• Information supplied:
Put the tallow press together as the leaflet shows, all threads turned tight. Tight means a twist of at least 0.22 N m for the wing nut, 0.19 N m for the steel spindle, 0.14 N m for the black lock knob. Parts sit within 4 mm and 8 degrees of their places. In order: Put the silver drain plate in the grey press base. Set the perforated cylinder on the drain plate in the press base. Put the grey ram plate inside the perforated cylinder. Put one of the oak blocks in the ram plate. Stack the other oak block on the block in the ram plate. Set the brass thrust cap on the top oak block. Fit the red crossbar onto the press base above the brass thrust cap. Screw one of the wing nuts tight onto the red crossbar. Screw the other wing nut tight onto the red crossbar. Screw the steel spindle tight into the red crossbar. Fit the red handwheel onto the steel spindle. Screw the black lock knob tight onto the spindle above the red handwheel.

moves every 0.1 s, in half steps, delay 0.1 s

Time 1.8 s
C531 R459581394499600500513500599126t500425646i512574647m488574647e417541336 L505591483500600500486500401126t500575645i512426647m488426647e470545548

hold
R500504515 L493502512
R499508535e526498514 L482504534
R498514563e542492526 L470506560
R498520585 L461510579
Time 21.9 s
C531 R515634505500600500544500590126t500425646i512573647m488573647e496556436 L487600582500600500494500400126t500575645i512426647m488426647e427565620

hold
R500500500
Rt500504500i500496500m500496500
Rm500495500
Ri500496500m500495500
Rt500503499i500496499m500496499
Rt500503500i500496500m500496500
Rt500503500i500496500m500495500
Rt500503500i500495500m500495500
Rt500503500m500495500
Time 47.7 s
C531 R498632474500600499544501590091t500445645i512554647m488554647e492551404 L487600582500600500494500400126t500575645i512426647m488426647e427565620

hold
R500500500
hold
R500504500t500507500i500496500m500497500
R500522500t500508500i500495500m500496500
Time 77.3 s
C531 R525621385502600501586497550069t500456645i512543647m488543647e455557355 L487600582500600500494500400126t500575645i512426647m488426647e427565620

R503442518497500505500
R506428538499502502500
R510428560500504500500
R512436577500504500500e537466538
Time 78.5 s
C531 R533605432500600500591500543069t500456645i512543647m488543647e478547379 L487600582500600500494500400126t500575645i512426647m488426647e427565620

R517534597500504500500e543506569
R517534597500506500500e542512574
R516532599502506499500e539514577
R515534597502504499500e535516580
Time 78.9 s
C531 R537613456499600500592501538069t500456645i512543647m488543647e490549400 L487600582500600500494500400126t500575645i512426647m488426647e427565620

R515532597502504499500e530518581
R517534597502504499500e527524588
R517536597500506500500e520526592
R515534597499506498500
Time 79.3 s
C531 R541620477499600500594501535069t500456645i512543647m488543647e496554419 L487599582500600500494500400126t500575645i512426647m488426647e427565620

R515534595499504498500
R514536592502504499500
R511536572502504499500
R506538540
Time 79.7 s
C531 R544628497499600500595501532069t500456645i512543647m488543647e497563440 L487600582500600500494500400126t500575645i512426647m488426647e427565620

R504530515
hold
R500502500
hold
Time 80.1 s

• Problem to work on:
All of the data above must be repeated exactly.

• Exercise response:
Put the tallow press together as the leaflet shows, all threads turned tight. Tight means a twist of at least 0.22 N m for the wing nut, 0.19 N m for the steel spindle, 0.14 N m for the black lock knob. Parts sit within 4 mm and 8 degrees of their places. In order: Put the silver drain plate in the grey press base. Set the perforated cylinder on the drain plate in the press base. Put the grey ram plate inside the perforated cylinder. Put one of the oak blocks in the ram plate. Stack the other oak block on the block in the ram plate. Set the brass thrust cap on the top oak block. Fit the red crossbar onto the press base above the brass thrust cap. Screw one of the wing nuts tight onto the red crossbar. Screw the other wing nut tight onto the red crossbar. Screw the steel spindle tight into the red crossbar. Fit the red handwheel onto the steel spindle. Screw the black lock knob tight onto the spindle above the red handwheel.

moves every 0.1 s, in half steps, delay 0.1 s

Time 1.8 s
C531 R459581394499600500513500599126t500425646i512574647m488574647e417541336 L505591483500600500486500401126t500575645i512426647m488426647e470545548

hold
R500504515 L493502512
R499508535e526498514 L482504534
R498514563e542492526 L470506560
R498520585 L461510579
Time 21.9 s
C531 R515634505500600500544500590126t500425646i512573647m488573647e496556436 L487600582500600500494500400126t500575645i512426647m488426647e427565620

hold
R500500500
Rt500504500i500496500m500496500
Rm500495500
Ri500496500m500495500
Rt500503499i500496499m500496499
Rt500503500i500496500m500496500
Rt500503500i500496500m500495500
Rt500503500i500495500m500495500
Rt500503500m500495500
Time 47.7 s
C531 R498632474500600499544501590091t500445645i512554647m488554647e492551404 L487600582500600500494500400126t500575645i512426647m488426647e427565620

hold
R500500500
hold
R500504500t500507500i500496500m500497500
R500522500t500508500i500495500m500496500
Time 77.3 s
C531 R525621385502600501586497550069t500456645i512543647m488543647e455557355 L487600582500600500494500400126t500575645i512426647m488426647e427565620

R503442518497500505500
R506428538499502502500
R510428560500504500500
R512436577500504500500e537466538
Time 78.5 s
C531 R533605432500600500591500543069t500456645i512543647m488543647e478547379 L487600582500600500494500400126t500575645i512426647m488426647e427565620

R517534597500504500500e543506569
R517534597500506500500e542512574
R516532599502506499500e539514577
R515534597502504499500e535516580
Time 78.9 s
C531 R537613456499600500592501538069t500456645i512543647m488543647e490549400 L487600582500600500494500400126t500575645i512426647m488426647e427565620

R515532597502504499500e530518581
R517534597502504499500e527524588
R517536597500506500500e520526592
R515534597499506498500
Time 79.3 s
C531 R541620477499600500594501535069t500456645i512543647m488543647e496554419 L487599582500600500494500400126t500575645i512426647m488426647e427565620

R515534595499504498500
R514536592502504499500
R511536572502504499500
R506538540
Time 79.7 s
C531 R544628497499600500595501532069t500456645i512543647m488543647e497563440 L487600582500600500494500400126t500575645i512426647m488426647e427565620

R504530515
hold
R500502500
hold
Time 80.1 s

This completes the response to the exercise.